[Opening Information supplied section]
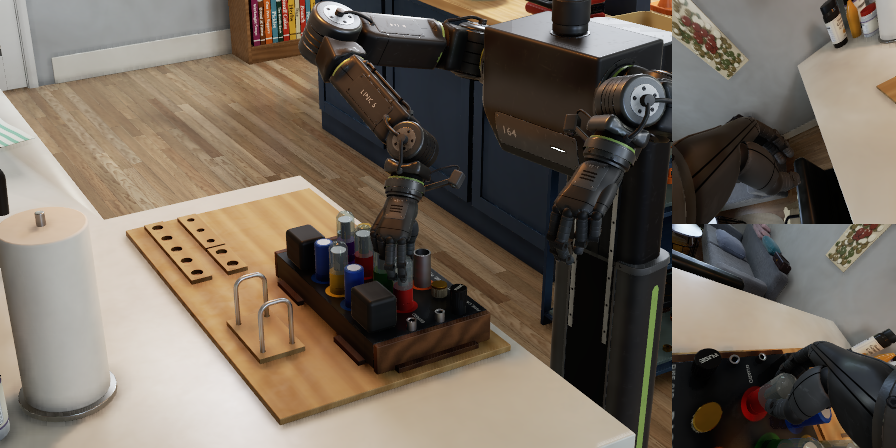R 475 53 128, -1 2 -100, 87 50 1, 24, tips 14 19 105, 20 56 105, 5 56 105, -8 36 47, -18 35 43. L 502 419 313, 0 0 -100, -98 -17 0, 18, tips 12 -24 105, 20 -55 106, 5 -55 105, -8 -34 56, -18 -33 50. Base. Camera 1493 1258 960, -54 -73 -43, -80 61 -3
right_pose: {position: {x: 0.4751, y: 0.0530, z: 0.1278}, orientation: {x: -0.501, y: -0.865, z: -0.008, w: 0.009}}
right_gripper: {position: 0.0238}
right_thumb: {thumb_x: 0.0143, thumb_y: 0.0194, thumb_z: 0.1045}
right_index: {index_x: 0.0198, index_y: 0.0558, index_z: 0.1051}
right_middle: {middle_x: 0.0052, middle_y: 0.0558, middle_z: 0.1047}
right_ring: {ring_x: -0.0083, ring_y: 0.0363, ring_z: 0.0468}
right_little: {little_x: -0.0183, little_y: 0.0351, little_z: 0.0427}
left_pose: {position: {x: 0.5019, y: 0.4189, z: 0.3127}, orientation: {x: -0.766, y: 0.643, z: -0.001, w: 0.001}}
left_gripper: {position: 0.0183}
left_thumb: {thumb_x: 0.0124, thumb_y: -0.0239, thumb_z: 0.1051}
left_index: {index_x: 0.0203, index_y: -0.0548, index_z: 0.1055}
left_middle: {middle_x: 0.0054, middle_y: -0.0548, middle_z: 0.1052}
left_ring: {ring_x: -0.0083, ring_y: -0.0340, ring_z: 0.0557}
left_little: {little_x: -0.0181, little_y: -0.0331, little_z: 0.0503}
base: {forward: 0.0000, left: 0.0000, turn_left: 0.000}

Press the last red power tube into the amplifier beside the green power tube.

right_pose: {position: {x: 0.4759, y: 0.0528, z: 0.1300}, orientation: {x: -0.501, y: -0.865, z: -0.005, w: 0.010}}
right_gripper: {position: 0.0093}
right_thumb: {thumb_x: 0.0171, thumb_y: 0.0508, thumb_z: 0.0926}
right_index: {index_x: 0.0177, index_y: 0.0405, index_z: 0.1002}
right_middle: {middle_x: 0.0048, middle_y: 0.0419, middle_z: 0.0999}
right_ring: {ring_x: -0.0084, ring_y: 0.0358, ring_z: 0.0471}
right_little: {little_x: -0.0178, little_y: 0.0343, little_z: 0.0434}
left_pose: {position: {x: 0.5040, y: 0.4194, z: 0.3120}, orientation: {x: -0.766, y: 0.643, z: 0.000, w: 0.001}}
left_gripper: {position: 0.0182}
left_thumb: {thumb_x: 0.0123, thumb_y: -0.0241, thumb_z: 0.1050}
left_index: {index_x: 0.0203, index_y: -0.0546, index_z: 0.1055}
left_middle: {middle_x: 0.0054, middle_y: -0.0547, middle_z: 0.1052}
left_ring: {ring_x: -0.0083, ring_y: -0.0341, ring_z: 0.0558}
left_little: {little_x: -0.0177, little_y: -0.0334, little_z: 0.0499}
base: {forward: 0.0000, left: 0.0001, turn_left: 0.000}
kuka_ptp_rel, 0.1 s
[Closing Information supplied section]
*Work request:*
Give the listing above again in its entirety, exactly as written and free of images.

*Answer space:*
R 475 53 128, -1 2 -100, 87 50 1, 24, tips 14 19 105, 20 56 105, 5 56 105, -8 36 47, -18 35 43. L 502 419 313, 0 0 -100, -98 -17 0, 18, tips 12 -24 105, 20 -55 106, 5 -55 105, -8 -34 56, -18 -33 50. Base. Camera 1493 1258 960, -54 -73 -43, -80 61 -3
right_pose: {position: {x: 0.4751, y: 0.0530, z: 0.1278}, orientation: {x: -0.501, y: -0.865, z: -0.008, w: 0.009}}
right_gripper: {position: 0.0238}
right_thumb: {thumb_x: 0.0143, thumb_y: 0.0194, thumb_z: 0.1045}
right_index: {index_x: 0.0198, index_y: 0.0558, index_z: 0.1051}
right_middle: {middle_x: 0.0052, middle_y: 0.0558, middle_z: 0.1047}
right_ring: {ring_x: -0.0083, ring_y: 0.0363, ring_z: 0.0468}
right_little: {little_x: -0.0183, little_y: 0.0351, little_z: 0.0427}
left_pose: {position: {x: 0.5019, y: 0.4189, z: 0.3127}, orientation: {x: -0.766, y: 0.643, z: -0.001, w: 0.001}}
left_gripper: {position: 0.0183}
left_thumb: {thumb_x: 0.0124, thumb_y: -0.0239, thumb_z: 0.1051}
left_index: {index_x: 0.0203, index_y: -0.0548, index_z: 0.1055}
left_middle: {middle_x: 0.0054, middle_y: -0.0548, middle_z: 0.1052}
left_ring: {ring_x: -0.0083, ring_y: -0.0340, ring_z: 0.0557}
left_little: {little_x: -0.0181, little_y: -0.0331, little_z: 0.0503}
base: {forward: 0.0000, left: 0.0000, turn_left: 0.000}

Press the last red power tube into the amplifier beside the green power tube.

right_pose: {position: {x: 0.4759, y: 0.0528, z: 0.1300}, orientation: {x: -0.501, y: -0.865, z: -0.005, w: 0.010}}
right_gripper: {position: 0.0093}
right_thumb: {thumb_x: 0.0171, thumb_y: 0.0508, thumb_z: 0.0926}
right_index: {index_x: 0.0177, index_y: 0.0405, index_z: 0.1002}
right_middle: {middle_x: 0.0048, middle_y: 0.0419, middle_z: 0.0999}
right_ring: {ring_x: -0.0084, ring_y: 0.0358, ring_z: 0.0471}
right_little: {little_x: -0.0178, little_y: 0.0343, little_z: 0.0434}
left_pose: {position: {x: 0.5040, y: 0.4194, z: 0.3120}, orientation: {x: -0.766, y: 0.643, z: 0.000, w: 0.001}}
left_gripper: {position: 0.0182}
left_thumb: {thumb_x: 0.0123, thumb_y: -0.0241, thumb_z: 0.1050}
left_index: {index_x: 0.0203, index_y: -0.0546, index_z: 0.1055}
left_middle: {middle_x: 0.0054, middle_y: -0.0547, middle_z: 0.1052}
left_ring: {ring_x: -0.0083, ring_y: -0.0341, ring_z: 0.0558}
left_little: {little_x: -0.0177, little_y: -0.0334, little_z: 0.0499}
base: {forward: 0.0000, left: 0.0001, turn_left: 0.000}
kuka_ptp_rel, 0.1 s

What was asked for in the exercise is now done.